A Kaduna State High Court has sentenced three defendants to a combined 21 years in prison over charges of conspiracy and intention to commit culpable homicide in the case of The State Vs. Ayuba Barde & 5 others KDH/KAD/88C/2014 — bringing an end to a legal battle that has stretched for more than a decade and raised serious concerns over delays in Nigeria’s judicial process.
The men, arrested in January 2014, were accused of attacking the late Chief of Jere, Dr. Sa’ad Usman, his driver and an orderly along the SSC Jere–Bwari Road in Kagarko Local Government Area. The defendants consistently pleaded not guilty.
The case passed through several judges, restarted multiple times, and witnessed prolonged periods without bail. The final judgment was delivered on 19 November 2025 by Justice Buhari M. Balarabe, who found the men guilty of conspiracy and intention to commit culpable homicide. However, the court ruled that the prosecution failed to prove that the Chief’s death in April 2020 — six years after the incident — was linked to the alleged attack.
Each defendant received five years for conspiracy and ten years for intention to commit culpable homicide, to run concurrently. Despite the court acknowledging that the men had already spent 11 years in custody, the judgment means they will remain in prison for an additional decade.
Lead defence attorney, Gloria Mabeiam Ballason Esa, disagrees with the judgment, describing it as “against the weight of evidence” and “not supported by law, justice or fairness.”
“To hand down 21 years imprisonment for conspiracy and intention is not contemplated by law. Not even the devil knows the intention of the heart of man,” she said.
Ballason also raised concerns about the conduct of the proceedings, citing the refusal of the court to entertain bail applications until after the full hearing — a move she said violated constitutional guarantees of presumption of innocence and fair trial.
She further noted that no medical report establishing the cause of death of the traditional ruler was tendered in evidence, leaving what she described as “a break in the chain of causation.”
The defence argues that the unusually long duration of the case — involving repeated transfers between judges and a trial that restarted several times — undermines public confidence in the justice system. “Eleven years for a criminal trial under a democracy is simply not justifiable,” Ballason stated.
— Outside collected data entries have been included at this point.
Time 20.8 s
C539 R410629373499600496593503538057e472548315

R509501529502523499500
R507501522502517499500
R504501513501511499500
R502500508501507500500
The defendants plan to appeal the judgment, with their legal team insisting there are strong grounds to challenge both the conviction and the sentencing.
The Kaduna State Ministry of Justice, represented in court by Solicitor-General J. N. Azumi Esq, declined to make comments on the record.
The case, already drawing national attention, is expected to face renewed scrutiny as it moves to the appellate courts, where legal observers say it may become a test of Nigeria’s commitment to fair trial standards and judicial reform.